OpenREAD: Reinforced Open-Ended Reasoning for End-to-End Autonomous Driving with LLM-as-Critic
Songyan Zhang, Wenhui Huang, Zhan Chen, Chua Jiahao Collister, Qihang Huang, Chen Lv

TL;DR
OpenREAD introduces an end-to-end reinforcement fine-tuning framework using large language models as critics, significantly improving reasoning and planning in autonomous driving by leveraging open-ended reasoning and large-scale annotations.
Contribution
The paper presents a novel open-ended reasoning framework for autonomous driving that integrates large language models as critics in reinforcement fine-tuning, enhancing reasoning and planning capabilities.
Findings
Achieves state-of-the-art performance on reasoning benchmarks.
Improves both upstream and downstream autonomous driving tasks.

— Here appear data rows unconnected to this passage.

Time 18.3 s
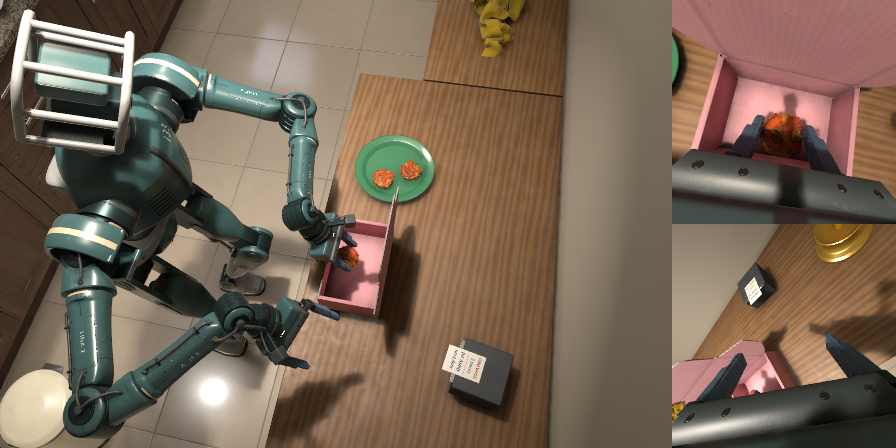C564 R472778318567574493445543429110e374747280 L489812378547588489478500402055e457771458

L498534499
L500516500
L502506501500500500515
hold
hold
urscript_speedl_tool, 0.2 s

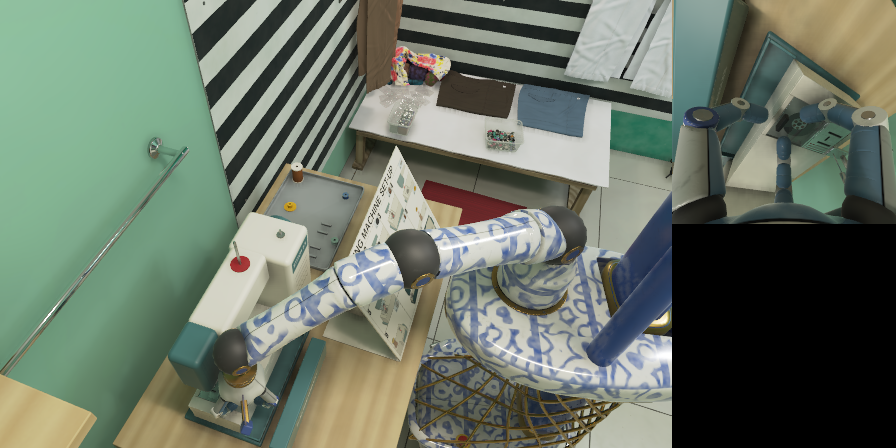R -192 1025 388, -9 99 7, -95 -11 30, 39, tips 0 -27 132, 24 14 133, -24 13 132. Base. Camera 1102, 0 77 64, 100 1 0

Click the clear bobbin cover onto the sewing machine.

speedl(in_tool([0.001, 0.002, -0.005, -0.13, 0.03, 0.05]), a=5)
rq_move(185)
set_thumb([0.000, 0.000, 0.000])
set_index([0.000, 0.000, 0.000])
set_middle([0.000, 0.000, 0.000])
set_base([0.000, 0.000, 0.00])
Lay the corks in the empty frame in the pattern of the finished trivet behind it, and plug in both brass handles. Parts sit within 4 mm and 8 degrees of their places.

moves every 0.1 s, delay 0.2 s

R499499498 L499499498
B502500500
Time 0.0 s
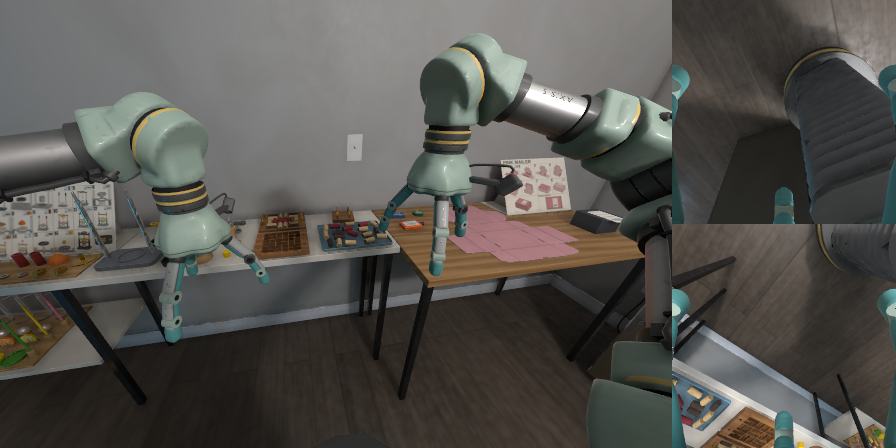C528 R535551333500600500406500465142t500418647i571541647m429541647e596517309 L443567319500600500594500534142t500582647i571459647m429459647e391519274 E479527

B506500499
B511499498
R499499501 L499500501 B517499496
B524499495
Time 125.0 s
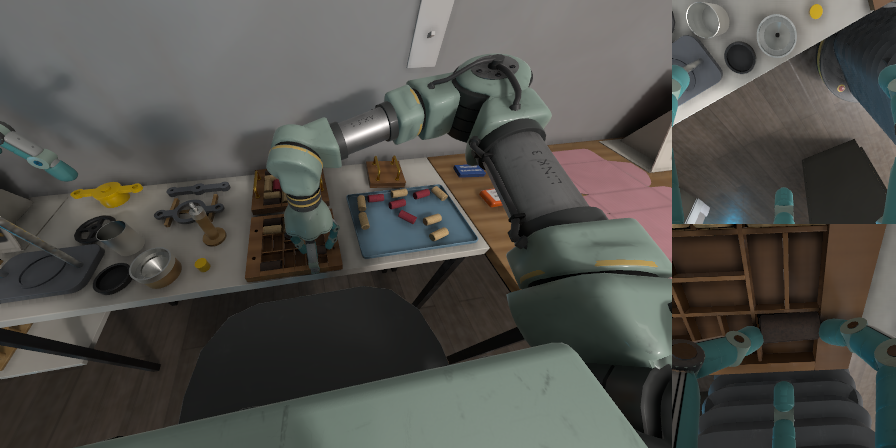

Effectively utilizes large-scale Chain-of-Thought annotations.
Abstract
Recently, two-stage fine-tuning strategies, e.g., acquiring essential driving knowledge through supervised fine-tuning (SFT) and further enhancing decision-making and planning via reinforcement fine-tuning (RFT), have shown strong potential in advancing the knowledge-driven autonomous driving (AD) paradigm. However, the learning nature of SFT still limits the generalization of reasoning, thereby constraining the full potential of driving performance. Meanwhile, current RFT approaches are primarily applied to downstream tasks, since scene understanding is an open-ended problem where corresponding rewards are difficult to quantify. To address these limitations, we propose OpenREAD, an OPEN-ended REasoning reinforced vision-language model (VLM)-based autonomous driving (AD) framework that enables end-to-end RFT across the full spectrum from high-level reasoning to low-level trajectory…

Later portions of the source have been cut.